Look out Swifties: Police say Taylor Swift ticket scams are on the rise

Kennesaw Police say someone used the lure of Taylor Swift tickets to steal a Kennesaw State University student's identity, then used that identity to swindle other Swifties.

KSU student Rachel Anderson is a huge Taylor Swift fan.

"She's the greatest!  She's amazing!" said Anderson.

When someone who claimed to be in her criminal justice class at KSU messaged her through a group chat with the class saying he had an extra ticket, she jumped at the chance.

"The Eras Tour is a once in a lifetime," said Anderson.

Taylor Swift accepts the Song Of The Year Award for "Anti-Hero" during the 2023 iHeartRadio Music Awards at Dolby Theatre on March 27, 2023 in Hollywood, California. (Photo by Jeff Kravitz/FilmMagic)

Anderson sent him a photo of her school I.D. and the pin, so he could transfer the ticket to her.

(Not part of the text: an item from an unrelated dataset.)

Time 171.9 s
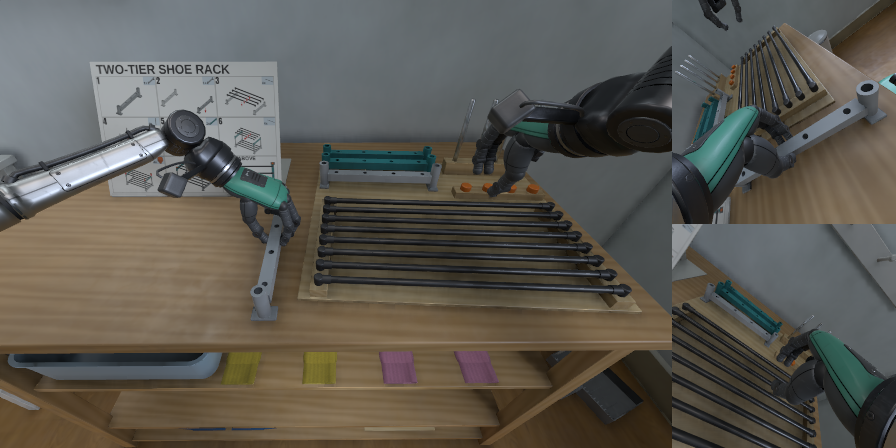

Later that day, she started getting threatening emails and texts.

"They said things like, 'I gave you 500 bucks where are my Taylor Swift tickets?" she said.

"The threats were what was really bothering us," said Bailey Pron, Anderson's roommate.

Anderson shared some of the texts with FOX 5.  One read "If I don't get my money back, I am filing a police report, a lawsuit, and submitting a complaint to the university".

Anderson couldn't "shake it off".  She called police who quickly realized Anderson's identity had been stolen.

"He ended up taking over her email, and sending out an ad with that contact information for Taylor Swift tickets. Scammed a few people for Taylor Swift tickets when none of them ever existed," said Kennesaw Police Officer David Buchanan.

Police say scams like this are happening across the country.

Officials at Georgia Tech University said they have a case that is extremely similar to the case in Kennesaw.

Police say scammers know who to target and right now they're targeting Swifties.

Taylor Swift performs at the Taylor Swift "The Eras Tour" held at Allegiant Stadium on March 24, 2023 in Las Vegas, Nevada. (Photo by Christopher Polk/Penske Media via Getty Images)

"The popularity of Taylor Swift, people having problems getting tickets and concerts are selling out quick, so they're taking advantage of that," said Officer Buchanan.

Anderson and Pron says they feel bad for those who got scammed.

"These people are wanting these tickets, and they paid for it," said Pron.

They hope whoever is behind this scam gets caught.

"He deserves to get in trouble for it," said Pron.